Altagracia served them chilled white wine on the sundeck. Rafi made a show of raising his to the fading sun and came close to rejoicing over the red hues reflected in his glass. He wore his tailored white Dominican shirt, the squared-off tails hanging free of his trousers.
“It’s lovely,” Rafi said then, “everything, your home, your-how should I say?-your taste in decorating, it’s as I imagine it would be.”
Mary said, “I didn’t think you knew my name.”
His gaze came away from the view, the boat dock, the sweep of lawn, smiling with that air of familiarity, confidence, she remembered from the first time they met.

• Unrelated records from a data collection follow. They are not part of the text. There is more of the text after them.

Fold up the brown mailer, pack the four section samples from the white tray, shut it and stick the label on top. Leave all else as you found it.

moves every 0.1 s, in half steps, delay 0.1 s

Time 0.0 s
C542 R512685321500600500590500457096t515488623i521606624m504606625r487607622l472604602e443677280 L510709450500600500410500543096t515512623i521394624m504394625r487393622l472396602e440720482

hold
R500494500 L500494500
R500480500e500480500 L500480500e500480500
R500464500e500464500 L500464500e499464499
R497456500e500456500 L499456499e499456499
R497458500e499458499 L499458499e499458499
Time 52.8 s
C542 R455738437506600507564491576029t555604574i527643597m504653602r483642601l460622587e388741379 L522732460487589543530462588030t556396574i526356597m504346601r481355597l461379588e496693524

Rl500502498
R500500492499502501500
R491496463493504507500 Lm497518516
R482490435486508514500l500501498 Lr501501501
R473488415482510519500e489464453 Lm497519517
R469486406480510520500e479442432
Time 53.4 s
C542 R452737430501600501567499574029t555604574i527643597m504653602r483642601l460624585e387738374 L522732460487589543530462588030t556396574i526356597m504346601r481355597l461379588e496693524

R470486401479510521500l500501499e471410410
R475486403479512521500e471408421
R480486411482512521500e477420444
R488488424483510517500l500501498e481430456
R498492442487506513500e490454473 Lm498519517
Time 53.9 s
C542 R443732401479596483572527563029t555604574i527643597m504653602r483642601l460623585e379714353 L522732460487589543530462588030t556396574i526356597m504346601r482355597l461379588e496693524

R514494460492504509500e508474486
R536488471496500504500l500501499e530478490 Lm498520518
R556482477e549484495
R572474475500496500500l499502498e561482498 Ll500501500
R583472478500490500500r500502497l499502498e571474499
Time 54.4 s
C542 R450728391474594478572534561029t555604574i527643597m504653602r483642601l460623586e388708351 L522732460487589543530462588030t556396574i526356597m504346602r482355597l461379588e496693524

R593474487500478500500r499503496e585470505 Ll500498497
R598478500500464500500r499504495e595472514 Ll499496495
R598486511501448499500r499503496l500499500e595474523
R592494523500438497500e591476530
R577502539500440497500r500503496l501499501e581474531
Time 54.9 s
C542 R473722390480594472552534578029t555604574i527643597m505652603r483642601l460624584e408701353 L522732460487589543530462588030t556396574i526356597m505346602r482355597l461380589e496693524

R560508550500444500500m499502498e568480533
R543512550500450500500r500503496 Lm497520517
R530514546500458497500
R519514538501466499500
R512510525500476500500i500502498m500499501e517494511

He said, “Mary, a woman of your beauty begs to be identified.”
She said, “Rafi, knock it off. Get to the point.”
“I’m sorry,” he said. “What?”
“Who told you my name?”
“You’re well known, Mary. The wife of a man who was once very important in our government. You come to Casa de Campo… You’re the buddy of a man who was a celebrity in Santo Domingo for a day or two, looking for his lost love.” He stopped. “I can’t imagine that, why he would look for someone else if he has you.”
“We’re friends,” Mary said.
“Yes, I notice. Very good friends.”
“Have you called him since you got here?”
“Who, Moran?” This brought a new depth of enjoyment. As his smile began to fade a trace still lingered. “You just left him, Mary, at, I believe, the Holiday Inn? Didn’t he tell you I’m staying with him?”